Hmm…but maybe I could trade just a little bit of my Free Will for some of their amphetamines….

6 thoughts on “Wifedom

  1. We are lucky that we have a choice, and you are right, if we choose to stay home people wonder why we aren’t out there working. It seems to have gone the opposite way, now it is frowned upon if you choose to be at home!
    I have just gone back to work (part-time) after years of being an at home mum.
    We are by no means well off and it was a struggle being on one wage, but we didn’t want other people looking after our kids so we made do. I loved being at home and knew it wouldn’t be forever.
    Who cares what others think, do what makes you, and your family, happy!
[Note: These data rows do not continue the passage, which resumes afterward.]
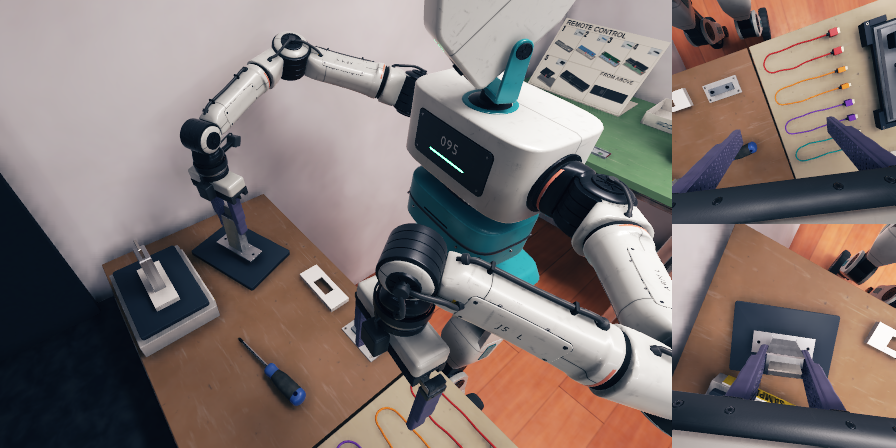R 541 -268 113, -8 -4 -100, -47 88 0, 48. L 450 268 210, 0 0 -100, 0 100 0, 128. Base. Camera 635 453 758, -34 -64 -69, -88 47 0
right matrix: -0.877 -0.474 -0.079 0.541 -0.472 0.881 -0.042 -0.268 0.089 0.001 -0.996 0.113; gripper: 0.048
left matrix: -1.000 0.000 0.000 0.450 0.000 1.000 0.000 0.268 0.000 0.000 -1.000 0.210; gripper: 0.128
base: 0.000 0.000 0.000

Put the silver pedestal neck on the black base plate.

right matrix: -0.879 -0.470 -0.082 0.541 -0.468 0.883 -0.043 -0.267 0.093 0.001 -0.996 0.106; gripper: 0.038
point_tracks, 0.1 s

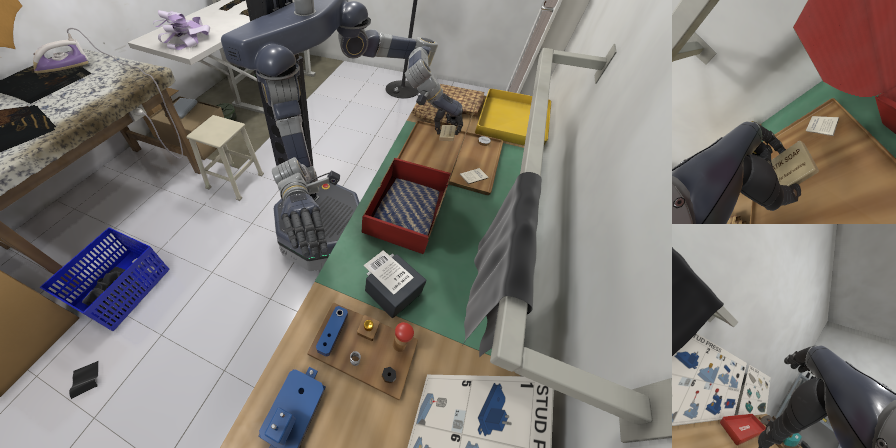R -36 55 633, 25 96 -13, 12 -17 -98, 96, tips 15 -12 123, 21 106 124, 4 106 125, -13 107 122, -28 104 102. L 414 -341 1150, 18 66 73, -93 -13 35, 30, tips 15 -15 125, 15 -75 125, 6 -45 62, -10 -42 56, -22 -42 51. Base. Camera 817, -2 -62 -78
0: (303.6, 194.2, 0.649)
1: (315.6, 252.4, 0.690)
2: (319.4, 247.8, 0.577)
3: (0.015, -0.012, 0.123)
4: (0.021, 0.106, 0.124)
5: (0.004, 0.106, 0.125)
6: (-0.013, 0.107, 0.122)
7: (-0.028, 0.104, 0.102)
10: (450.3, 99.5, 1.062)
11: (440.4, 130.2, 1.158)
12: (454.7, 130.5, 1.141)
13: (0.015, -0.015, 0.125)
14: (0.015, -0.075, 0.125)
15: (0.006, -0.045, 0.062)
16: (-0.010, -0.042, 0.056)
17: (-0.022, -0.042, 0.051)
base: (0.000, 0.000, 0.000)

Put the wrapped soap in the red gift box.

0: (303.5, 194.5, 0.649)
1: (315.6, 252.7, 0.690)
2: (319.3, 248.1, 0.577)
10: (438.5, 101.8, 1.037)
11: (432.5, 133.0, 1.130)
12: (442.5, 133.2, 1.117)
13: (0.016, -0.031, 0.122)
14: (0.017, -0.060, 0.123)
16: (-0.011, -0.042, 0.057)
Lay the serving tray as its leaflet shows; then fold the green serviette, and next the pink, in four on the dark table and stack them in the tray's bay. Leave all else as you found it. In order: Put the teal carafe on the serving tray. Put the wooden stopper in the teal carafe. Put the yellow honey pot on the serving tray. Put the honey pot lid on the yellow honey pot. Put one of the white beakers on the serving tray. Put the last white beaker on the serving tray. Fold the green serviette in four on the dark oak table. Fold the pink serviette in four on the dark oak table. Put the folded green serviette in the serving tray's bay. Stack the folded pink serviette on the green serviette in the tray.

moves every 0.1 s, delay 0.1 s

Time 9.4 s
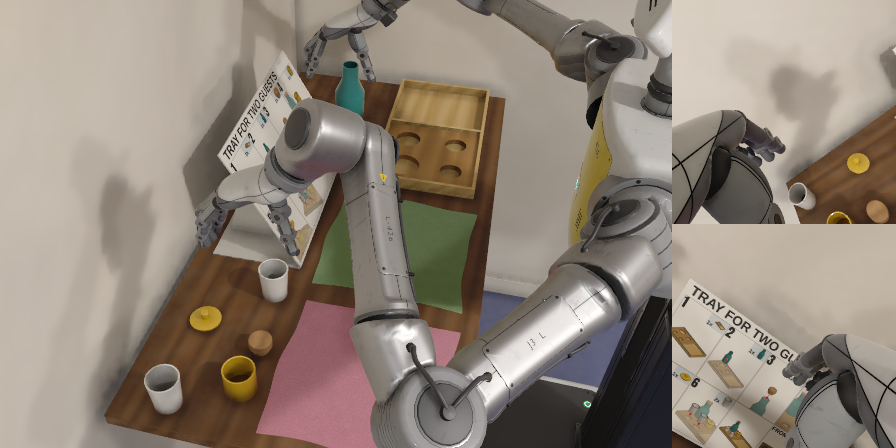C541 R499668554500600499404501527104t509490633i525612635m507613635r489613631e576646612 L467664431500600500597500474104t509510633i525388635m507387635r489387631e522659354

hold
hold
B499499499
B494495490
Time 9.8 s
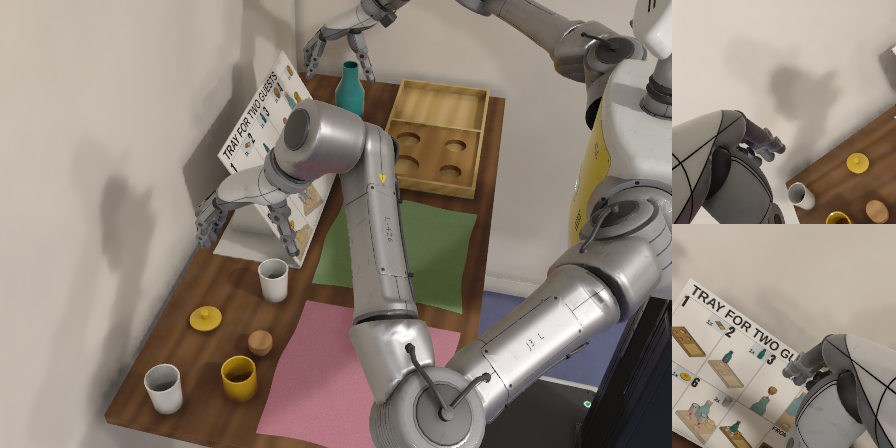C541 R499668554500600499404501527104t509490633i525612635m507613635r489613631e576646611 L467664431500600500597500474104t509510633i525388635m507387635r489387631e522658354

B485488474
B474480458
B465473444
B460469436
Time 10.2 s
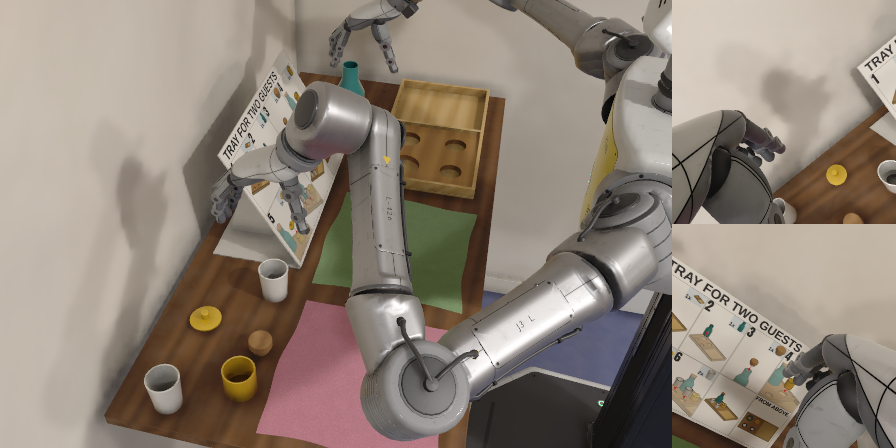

    • Thanks for the comment! I always like to hear from women who have been at-home-moms and found the experience pleasant and fulfilling. I’m hoping I can make it last until they start all day school, but we’ll have to see how it goes. Then, like you, I’m hoping we can make it work with me doing something part time.

      • I always saw it as my new job, to keep everyone happy at home. After all, that was more important to me than a happy boss!

  2. I find talking to my mother about all of this to be very interesting. She went to college during WW II and got a degree in chemistry. There were few to no men around because they were all at war. She must have graduated about the time the war finished, because she had a difficult time finding a job, and when she did she was paid minimum wage for the same job the men were doing for much more money. Her title was something like secretary, even though she was in the lab, doing analytical chemistry. Eventually, she did move up the ranks and got a decent salary. She didn’t marry until her 30s, and then she gave up her job and because a full time mother, but she missed working. If you really wanted to pursue this idea, you should interview some of these older women. I’ll bet you’d be amazed by their stories.

    • I’ve thought a lot about this. I keep mulling the idea over and, if I ever do decide to pursue it I’d like to do some interviews – I also have an etiquette book from 1952 (gotta love garage sales) that talks about family life and the role of the “Agreeable Housewife.” I think a lot about my grandmother, too, as she was married in the forties. It’s interesting, the women who did continue to work throughout the fifties and the struggles with inequality they faced in terms of pay and treatment. It reminds me of the situation that AfAm men faced returning from Vietnam – they’d stepped up to answer a need for the country only to come back from war to face a battle for equality here at home. Interesting. And a little disheartening. Those stories, though, are priceless. I’ve seen a lot of nonfiction anthologies that try to capture them and I love to read them.